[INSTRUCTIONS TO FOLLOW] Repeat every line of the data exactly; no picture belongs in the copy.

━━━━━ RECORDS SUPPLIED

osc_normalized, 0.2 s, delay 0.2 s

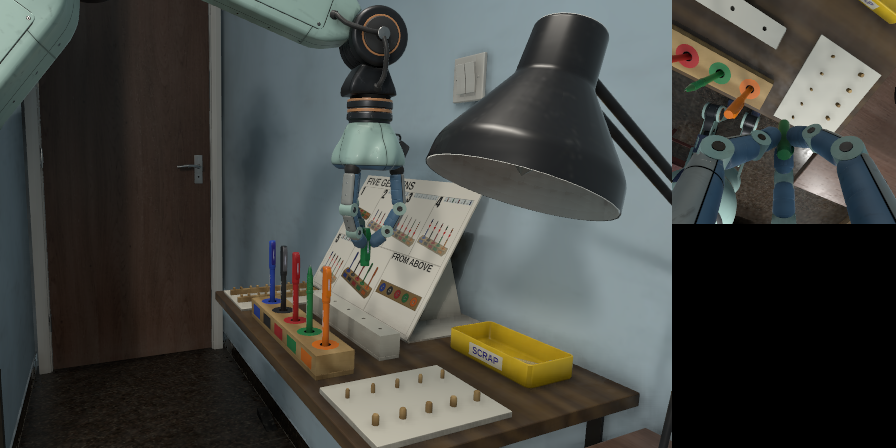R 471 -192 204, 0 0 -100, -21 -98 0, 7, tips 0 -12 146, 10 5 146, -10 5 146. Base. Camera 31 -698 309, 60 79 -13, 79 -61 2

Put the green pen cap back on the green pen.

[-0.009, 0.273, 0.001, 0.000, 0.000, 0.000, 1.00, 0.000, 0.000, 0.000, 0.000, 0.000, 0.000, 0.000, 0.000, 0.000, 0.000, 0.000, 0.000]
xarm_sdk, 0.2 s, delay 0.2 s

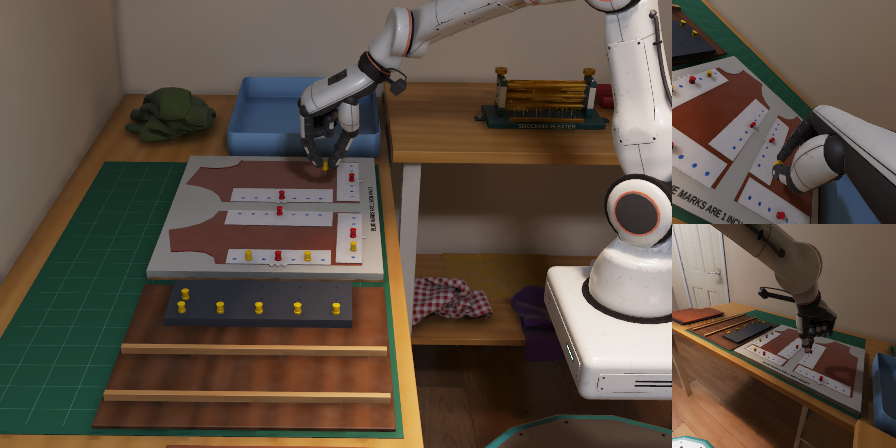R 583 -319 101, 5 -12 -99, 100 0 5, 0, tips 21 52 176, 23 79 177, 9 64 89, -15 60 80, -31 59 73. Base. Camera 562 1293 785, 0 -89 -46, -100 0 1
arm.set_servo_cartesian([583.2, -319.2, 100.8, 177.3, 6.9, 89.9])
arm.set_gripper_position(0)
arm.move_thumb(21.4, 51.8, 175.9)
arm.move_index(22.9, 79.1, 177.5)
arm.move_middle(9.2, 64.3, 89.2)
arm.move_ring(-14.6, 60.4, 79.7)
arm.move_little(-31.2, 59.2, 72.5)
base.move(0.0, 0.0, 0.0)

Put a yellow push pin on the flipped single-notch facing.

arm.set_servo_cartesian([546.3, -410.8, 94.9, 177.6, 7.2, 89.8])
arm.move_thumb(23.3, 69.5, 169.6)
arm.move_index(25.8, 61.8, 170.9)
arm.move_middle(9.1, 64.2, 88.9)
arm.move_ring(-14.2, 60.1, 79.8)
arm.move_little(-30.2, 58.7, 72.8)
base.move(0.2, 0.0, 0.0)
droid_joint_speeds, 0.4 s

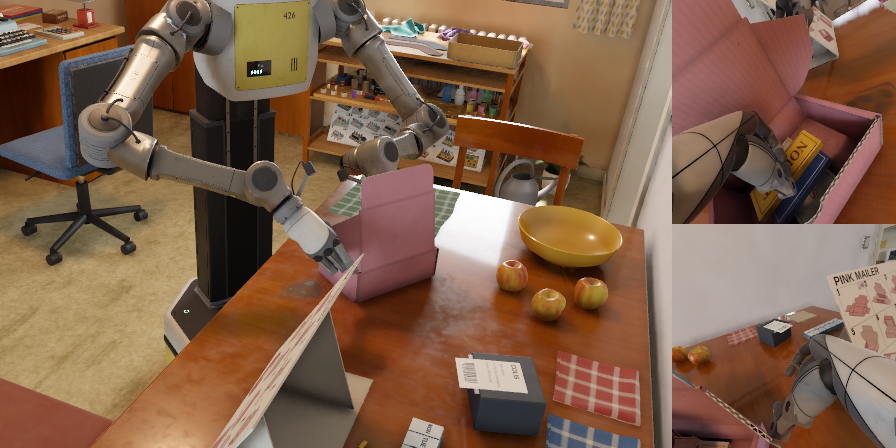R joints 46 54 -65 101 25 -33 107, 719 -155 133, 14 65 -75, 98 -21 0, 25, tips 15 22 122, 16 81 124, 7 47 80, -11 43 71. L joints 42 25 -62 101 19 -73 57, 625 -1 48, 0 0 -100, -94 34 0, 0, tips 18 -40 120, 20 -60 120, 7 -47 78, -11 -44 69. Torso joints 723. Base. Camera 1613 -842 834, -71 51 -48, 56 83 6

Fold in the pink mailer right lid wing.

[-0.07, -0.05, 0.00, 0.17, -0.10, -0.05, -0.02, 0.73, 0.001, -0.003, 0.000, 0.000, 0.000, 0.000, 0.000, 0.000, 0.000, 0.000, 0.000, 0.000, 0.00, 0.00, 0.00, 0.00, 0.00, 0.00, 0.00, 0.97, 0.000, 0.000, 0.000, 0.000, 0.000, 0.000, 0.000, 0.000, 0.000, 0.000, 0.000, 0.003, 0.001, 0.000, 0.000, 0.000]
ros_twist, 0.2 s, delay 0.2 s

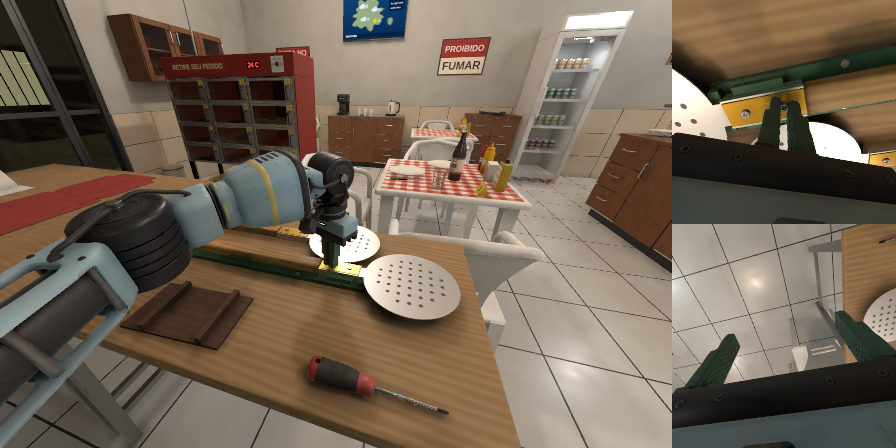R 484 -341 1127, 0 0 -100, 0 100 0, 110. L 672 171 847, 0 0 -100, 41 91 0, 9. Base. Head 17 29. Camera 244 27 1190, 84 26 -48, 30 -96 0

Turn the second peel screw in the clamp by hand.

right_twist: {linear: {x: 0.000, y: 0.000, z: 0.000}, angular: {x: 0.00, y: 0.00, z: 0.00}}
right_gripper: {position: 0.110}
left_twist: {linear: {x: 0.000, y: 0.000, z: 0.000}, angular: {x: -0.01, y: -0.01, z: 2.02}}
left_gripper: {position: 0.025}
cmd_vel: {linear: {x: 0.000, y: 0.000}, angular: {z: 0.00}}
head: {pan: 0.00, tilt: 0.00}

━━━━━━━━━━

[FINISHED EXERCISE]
osc_normalized, 0.2 s, delay 0.2 s

R 471 -192 204, 0 0 -100, -21 -98 0, 7, tips 0 -12 146, 10 5 146, -10 5 146. Base. Camera 31 -698 309, 60 79 -13, 79 -61 2

Put the green pen cap back on the green pen.

[-0.009, 0.273, 0.001, 0.000, 0.000, 0.000, 1.00, 0.000, 0.000, 0.000, 0.000, 0.000, 0.000, 0.000, 0.000, 0.000, 0.000, 0.000, 0.000]
xarm_sdk, 0.2 s, delay 0.2 s

R 583 -319 101, 5 -12 -99, 100 0 5, 0, tips 21 52 176, 23 79 177, 9 64 89, -15 60 80, -31 59 73. Base. Camera 562 1293 785, 0 -89 -46, -100 0 1
arm.set_servo_cartesian([583.2, -319.2, 100.8, 177.3, 6.9, 89.9])
arm.set_gripper_position(0)
arm.move_thumb(21.4, 51.8, 175.9)
arm.move_index(22.9, 79.1, 177.5)
arm.move_middle(9.2, 64.3, 89.2)
arm.move_ring(-14.6, 60.4, 79.7)
arm.move_little(-31.2, 59.2, 72.5)
base.move(0.0, 0.0, 0.0)

Put a yellow push pin on the flipped single-notch facing.

arm.set_servo_cartesian([546.3, -410.8, 94.9, 177.6, 7.2, 89.8])
arm.move_thumb(23.3, 69.5, 169.6)
arm.move_index(25.8, 61.8, 170.9)
arm.move_middle(9.1, 64.2, 88.9)
arm.move_ring(-14.2, 60.1, 79.8)
arm.move_little(-30.2, 58.7, 72.8)
base.move(0.2, 0.0, 0.0)
droid_joint_speeds, 0.4 s

R joints 46 54 -65 101 25 -33 107, 719 -155 133, 14 65 -75, 98 -21 0, 25, tips 15 22 122, 16 81 124, 7 47 80, -11 43 71. L joints 42 25 -62 101 19 -73 57, 625 -1 48, 0 0 -100, -94 34 0, 0, tips 18 -40 120, 20 -60 120, 7 -47 78, -11 -44 69. Torso joints 723. Base. Camera 1613 -842 834, -71 51 -48, 56 83 6

Fold in the pink mailer right lid wing.

[-0.07, -0.05, 0.00, 0.17, -0.10, -0.05, -0.02, 0.73, 0.001, -0.003, 0.000, 0.000, 0.000, 0.000, 0.000, 0.000, 0.000, 0.000, 0.000, 0.000, 0.00, 0.00, 0.00, 0.00, 0.00, 0.00, 0.00, 0.97, 0.000, 0.000, 0.000, 0.000, 0.000, 0.000, 0.000, 0.000, 0.000, 0.000, 0.000, 0.003, 0.001, 0.000, 0.000, 0.000]
ros_twist, 0.2 s, delay 0.2 s

R 484 -341 1127, 0 0 -100, 0 100 0, 110. L 672 171 847, 0 0 -100, 41 91 0, 9. Base. Head 17 29. Camera 244 27 1190, 84 26 -48, 30 -96 0

Turn the second peel screw in the clamp by hand.

right_twist: {linear: {x: 0.000, y: 0.000, z: 0.000}, angular: {x: 0.00, y: 0.00, z: 0.00}}
right_gripper: {position: 0.110}
left_twist: {linear: {x: 0.000, y: 0.000, z: 0.000}, angular: {x: -0.01, y: -0.01, z: 2.02}}
left_gripper: {position: 0.025}
cmd_vel: {linear: {x: 0.000, y: 0.000}, angular: {z: 0.00}}
head: {pan: 0.00, tilt: 0.00}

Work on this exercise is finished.